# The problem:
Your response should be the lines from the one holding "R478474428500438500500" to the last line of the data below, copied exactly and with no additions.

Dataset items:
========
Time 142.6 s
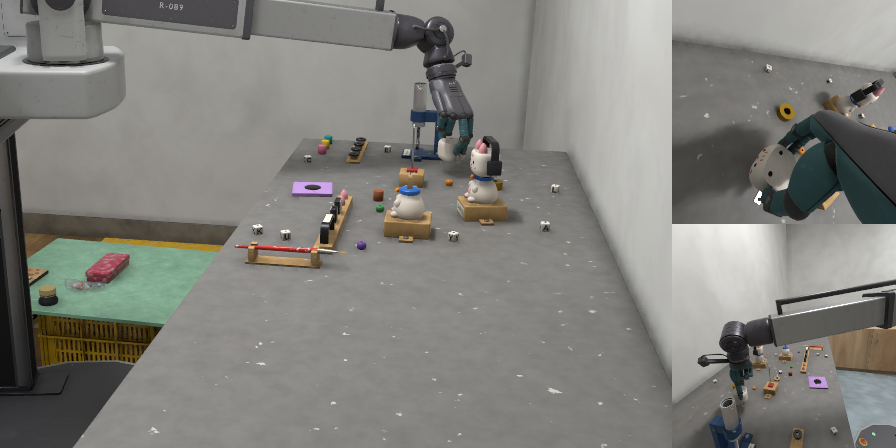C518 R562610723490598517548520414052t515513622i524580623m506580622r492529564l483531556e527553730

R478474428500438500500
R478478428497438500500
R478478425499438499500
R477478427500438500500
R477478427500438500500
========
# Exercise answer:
R478474428500438500500
R478478428497438500500
R478478425499438499500
R477478427500438500500
R477478427500438500500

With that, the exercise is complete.